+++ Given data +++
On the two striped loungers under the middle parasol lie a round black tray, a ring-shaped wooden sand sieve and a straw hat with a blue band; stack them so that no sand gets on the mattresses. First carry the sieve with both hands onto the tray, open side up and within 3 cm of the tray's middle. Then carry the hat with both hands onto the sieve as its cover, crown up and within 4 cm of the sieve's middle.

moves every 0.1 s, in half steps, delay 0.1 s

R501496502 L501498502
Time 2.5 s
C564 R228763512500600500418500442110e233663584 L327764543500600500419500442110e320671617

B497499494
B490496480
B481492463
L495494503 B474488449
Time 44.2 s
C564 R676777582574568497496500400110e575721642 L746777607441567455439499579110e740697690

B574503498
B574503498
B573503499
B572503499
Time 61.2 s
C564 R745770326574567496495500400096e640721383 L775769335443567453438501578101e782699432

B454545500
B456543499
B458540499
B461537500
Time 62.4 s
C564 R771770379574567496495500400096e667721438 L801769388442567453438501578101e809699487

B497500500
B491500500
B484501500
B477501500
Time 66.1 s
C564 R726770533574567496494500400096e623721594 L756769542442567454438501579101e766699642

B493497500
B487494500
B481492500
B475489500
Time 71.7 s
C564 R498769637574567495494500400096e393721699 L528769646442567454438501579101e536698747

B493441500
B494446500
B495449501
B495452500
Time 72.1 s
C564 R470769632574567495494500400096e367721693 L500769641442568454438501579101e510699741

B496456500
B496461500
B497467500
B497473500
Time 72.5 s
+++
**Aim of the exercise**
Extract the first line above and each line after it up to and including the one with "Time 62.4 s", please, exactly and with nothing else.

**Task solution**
On the two striped loungers under the middle parasol lie a round black tray, a ring-shaped wooden sand sieve and a straw hat with a blue band; stack them so that no sand gets on the mattresses. First carry the sieve with both hands onto the tray, open side up and within 3 cm of the tray's middle. Then carry the hat with both hands onto the sieve as its cover, crown up and within 4 cm of the sieve's middle.

moves every 0.1 s, in half steps, delay 0.1 s

R501496502 L501498502
Time 2.5 s
C564 R228763512500600500418500442110e233663584 L327764543500600500419500442110e320671617

B497499494
B490496480
B481492463
L495494503 B474488449
Time 44.2 s
C564 R676777582574568497496500400110e575721642 L746777607441567455439499579110e740697690

B574503498
B574503498
B573503499
B572503499
Time 61.2 s
C564 R745770326574567496495500400096e640721383 L775769335443567453438501578101e782699432

B454545500
B456543499
B458540499
B461537500
Time 62.4 s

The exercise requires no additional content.